Wtedy jeszcze nie bardzo wiadomo było, co z tym zielonym czymś zrobić :)
Teraz już pomysłów więcej… i jeszcze taki Twój :) super!
choć pewnie jeszcze jakiś czas temu bym miała problemy z przekonaniem się do takich babeczek :)

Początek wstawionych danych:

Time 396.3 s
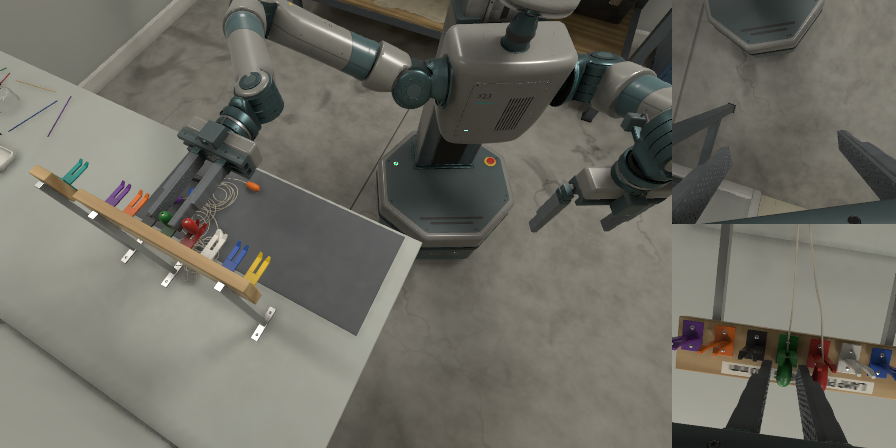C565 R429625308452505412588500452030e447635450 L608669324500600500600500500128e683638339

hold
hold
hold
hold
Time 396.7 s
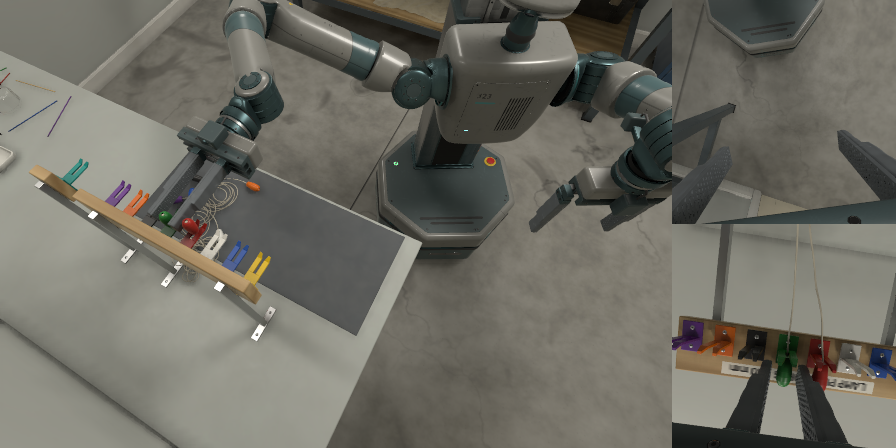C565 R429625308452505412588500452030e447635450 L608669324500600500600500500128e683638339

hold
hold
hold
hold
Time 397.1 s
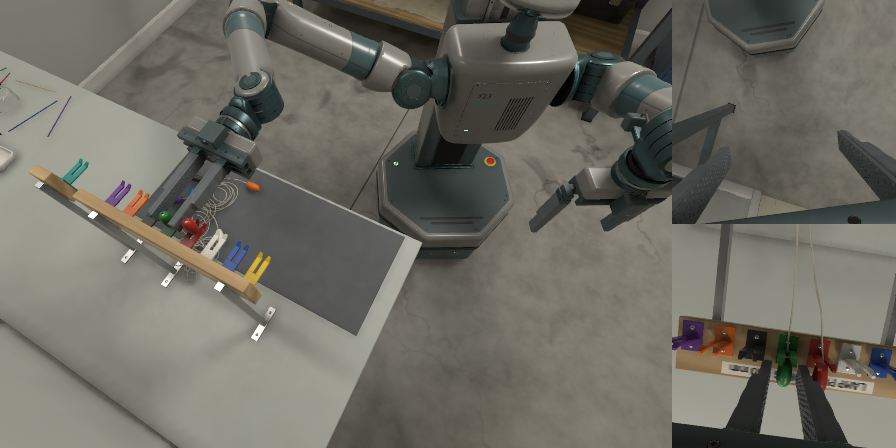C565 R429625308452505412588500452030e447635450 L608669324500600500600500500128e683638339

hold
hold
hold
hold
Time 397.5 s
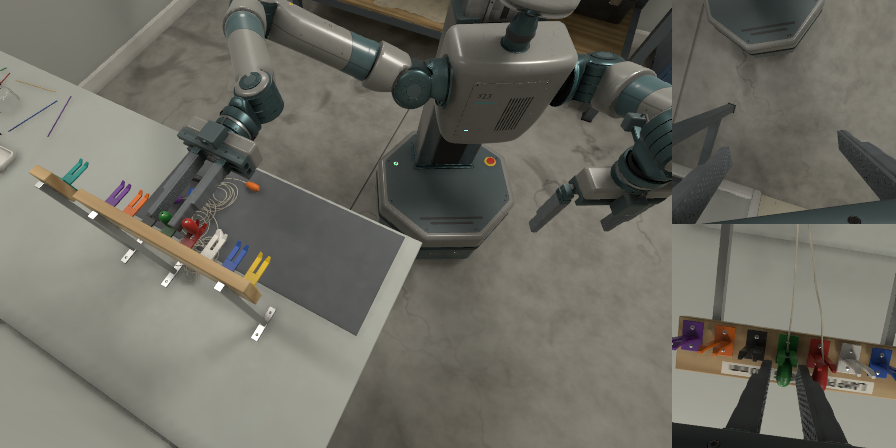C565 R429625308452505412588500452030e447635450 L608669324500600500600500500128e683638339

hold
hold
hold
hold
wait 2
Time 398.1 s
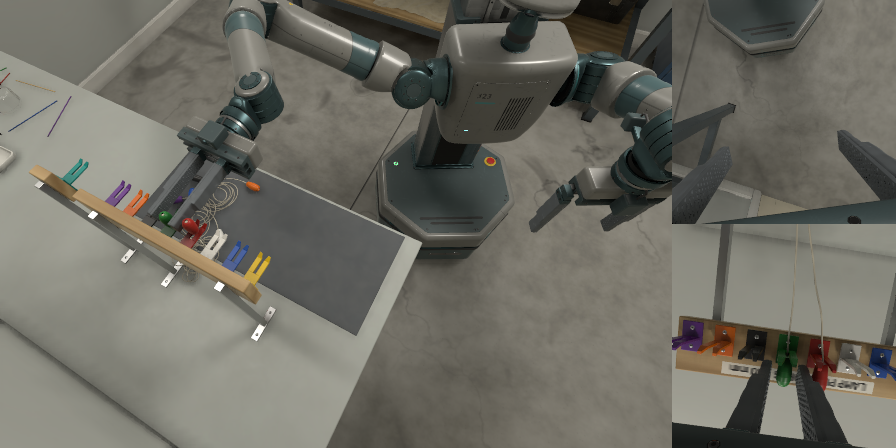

Dziękuję wszystkim serdecznie za wizytę i komentarze !
*
Magdo, życzę więc, by bolało jak najmniej i jak najrzadziej ! :*
A lista już uaktualniona, choć pewnie i tak znów o czymś / o kimś zapomniałam… :/
Wsamraziku, ja ogólnie wszytko co możliwe wolę bez przetwarzania ;) Od czasu do czasu lubię jednak spróbować tych samych produktów w nieco innej wersji. I nie żałuję tych babeczek z awokado ;)
Joanno, witaj! Miło Cię znów widzieć :)
Basiu, ja nie lubię jednynie ‘przeinaczania’ pewnych składników, jednak jako że w wielu krajach spożywa się awokado na słodko, stwierdziłam więc, że pora spróbować ;)
Lu, nie wiem czy można tu mówić o inwencji, wszak pomysł niestety nie jest mój, a ‘czasopismowy’ ;) Miło mi jednak niezmiernie, gdy czytam Twoje słowa :)
Krokodylu, cieszę się przeogromnie! Nie sądziłam, że ktoś się jednak na to ‘dziwactwo’ skusi ;) Tym bardziej więc mi miło :)
Właśnie przed chwilą babeczki u Ciebie podziwiałam, są śliczne! No i najważniejsze, że smakowały :)
Amarantko, trafić na dobre awokado wcale nie jest łatwo niestety; moi ‘egzotyczni’ uczniowie bardzo nad tym ubolewają ;)
*
Pozdrawiam wszystkich serdecznie !
O tak Bea, z przeinaczaniem Cie rozumiem :) Jednak nadal slodkie awokado, czy pomidory na slodko np. to dla mnie odwazna sprawa :D
Jadlam ‚zupe’ truskwakowo-pomidorowa tego lata, pyyyszna byla!
Jak pięknie wyglądają! Awokado, pistacje i maliny – myslę,ze to wspaniale połączenie i chętnie bym spróbowała takiego cuda!:)
Pozdrawiam ciepło:)
Ślicznie wyglądają, podobają mi się niezmiernie Twoje foremki.Mam też wielką ochotkę ( nie od teraz) wykorzystać pistacje do wypieku.